Sebaliknya, tambalan amalgam memiliki konduktivitas termal yang lebih tinggi, yang dapat menyebabkan sensitivitas terhadap suhu ekstrem jika tidak ada lapisan pelindung yang memadai.
Literatur kedokteran gigi, seperti yang dipublikasikan dalam "Journal of Dental Research," sering membahas perbandingan tingkat sensitivitas antar bahan restorasi.
Salah satu penyebab ngilu yang sering diabaikan adalah adanya "high spot" atau titik kontak prematur pada tambalan.
Jika tambalan baru tidak diadaptasi dengan sempurna dengan oklusi pasien, tekanan kunyah yang tidak merata akan terkonsentrasi pada area tersebut, menyebabkan trauma pada ligamen periodontal atau pulpa.
Menurut Dr. John Smith, seorang pakar restorasi gigi, "Penyesuaian oklusi yang tepat adalah krusial untuk mencegah sensitisasi berlebihan pada gigi yang baru ditambal.
Kegagalan dalam hal ini dapat menyebabkan rasa nyeri yang persisten dan bahkan kerusakan jangka panjang pada gigi." Pemeriksaan dan penyesuaian oklusi pasca-penambalan adalah langkah penting yang tidak boleh dilewatkan.

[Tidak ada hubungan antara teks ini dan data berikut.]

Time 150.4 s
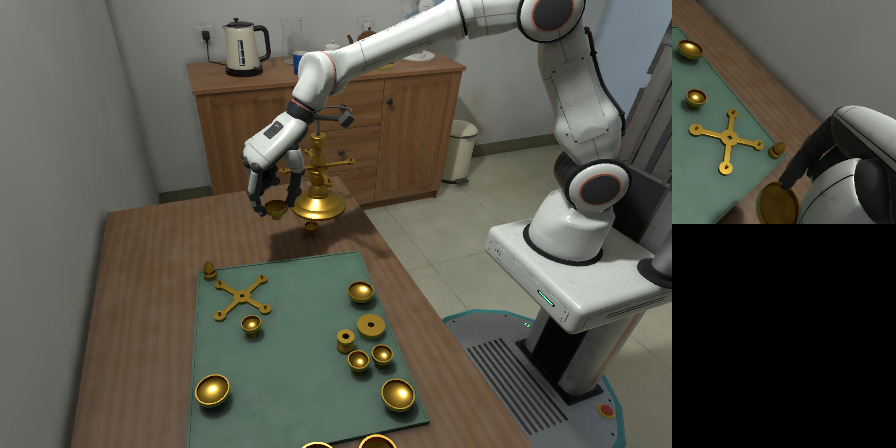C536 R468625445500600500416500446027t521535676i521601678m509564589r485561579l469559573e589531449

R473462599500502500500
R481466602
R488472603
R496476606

Rekomendasi Penanganan Sensitivitas Pasca-TambalanUntuk mengelola sensitivitas pasca-tambalan secara efektif, pasien disarankan untuk tetap berkomunikasi terbuka dengan dokter gigi mereka mengenai gejala yang dialami.
Penting untuk mengikuti instruksi pasca-perawatan yang diberikan, termasuk menghindari makanan pemicu dan menjaga kebersihan mulut yang ketat. Penggunaan pasta gigi desensitisasi dapat memberikan bantuan signifikan dalam jangka pendek dan menengah.
Apabila sensitivitas tidak membaik atau justru memburuk setelah beberapa minggu, atau disertai nyeri spontan, segera jadwalkan kunjungan ulang ke dokter gigi untuk evaluasi lebih lanjut.
Diagnosis yang akurat dan intervensi yang tepat waktu sangat penting untuk mencegah komplikasi yang lebih serius dan memastikan kesehatan gigi yang optimal.